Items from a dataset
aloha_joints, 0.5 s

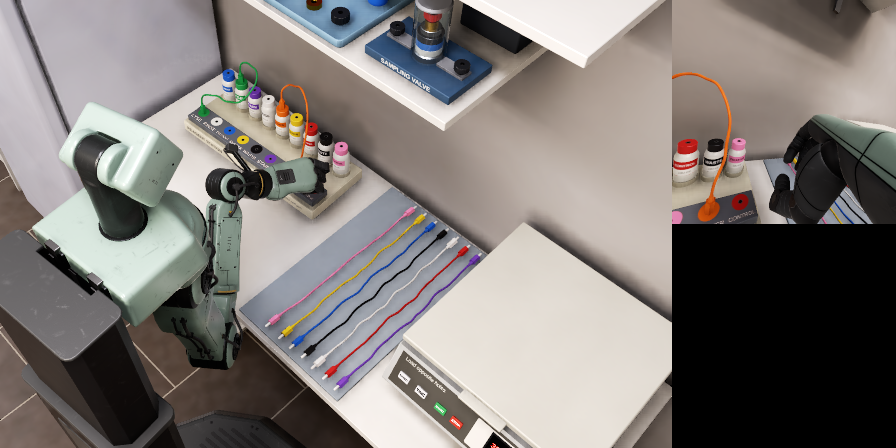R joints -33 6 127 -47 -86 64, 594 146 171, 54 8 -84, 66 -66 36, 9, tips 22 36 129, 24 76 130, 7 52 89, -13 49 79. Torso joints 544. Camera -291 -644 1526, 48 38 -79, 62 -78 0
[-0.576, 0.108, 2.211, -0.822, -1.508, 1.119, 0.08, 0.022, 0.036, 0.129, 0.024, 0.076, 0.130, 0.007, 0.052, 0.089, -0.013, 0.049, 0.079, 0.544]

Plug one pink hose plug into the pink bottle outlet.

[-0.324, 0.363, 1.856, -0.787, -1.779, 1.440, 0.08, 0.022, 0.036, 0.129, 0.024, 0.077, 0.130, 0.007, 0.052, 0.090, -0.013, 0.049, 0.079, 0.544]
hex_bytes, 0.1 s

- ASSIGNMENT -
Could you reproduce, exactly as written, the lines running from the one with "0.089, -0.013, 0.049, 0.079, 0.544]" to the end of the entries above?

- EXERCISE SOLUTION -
[-0.576, 0.108, 2.211, -0.822, -1.508, 1.119, 0.08, 0.022, 0.036, 0.129, 0.024, 0.076, 0.130, 0.007, 0.052, 0.089, -0.013, 0.049, 0.079, 0.544]

Plug one pink hose plug into the pink bottle outlet.

[-0.324, 0.363, 1.856, -0.787, -1.779, 1.440, 0.08, 0.022, 0.036, 0.129, 0.024, 0.077, 0.130, 0.007, 0.052, 0.090, -0.013, 0.049, 0.079, 0.544]
hex_bytes, 0.1 s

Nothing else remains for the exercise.